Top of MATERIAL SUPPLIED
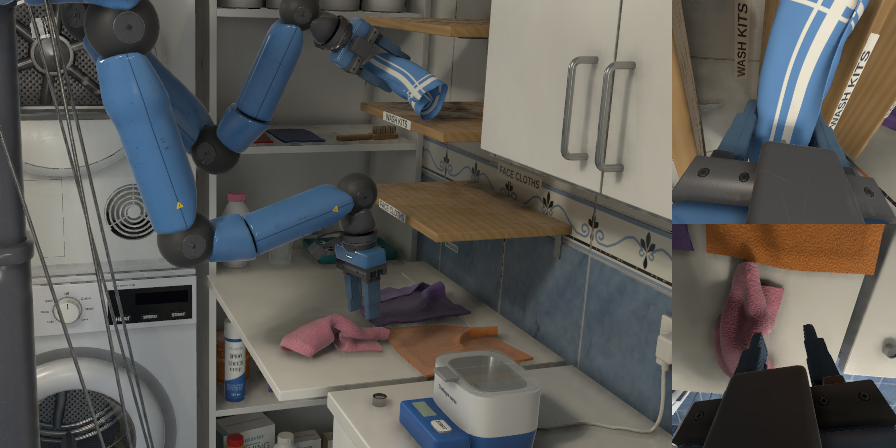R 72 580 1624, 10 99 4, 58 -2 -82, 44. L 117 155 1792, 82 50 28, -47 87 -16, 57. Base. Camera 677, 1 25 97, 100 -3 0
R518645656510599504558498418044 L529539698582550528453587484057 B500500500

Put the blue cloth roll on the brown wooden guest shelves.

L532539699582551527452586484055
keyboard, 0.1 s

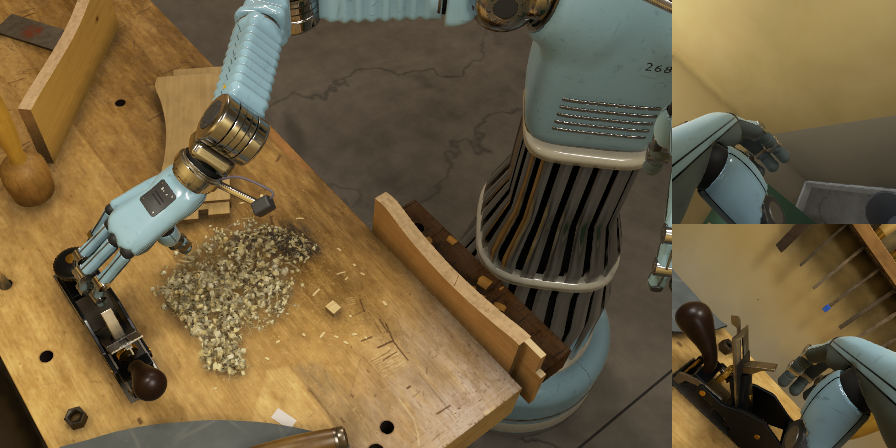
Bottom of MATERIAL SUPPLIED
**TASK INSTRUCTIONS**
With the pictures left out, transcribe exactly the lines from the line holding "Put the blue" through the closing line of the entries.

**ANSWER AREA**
Put the blue cloth roll on the brown wooden guest shelves.

L532539699582551527452586484055
keyboard, 0.1 s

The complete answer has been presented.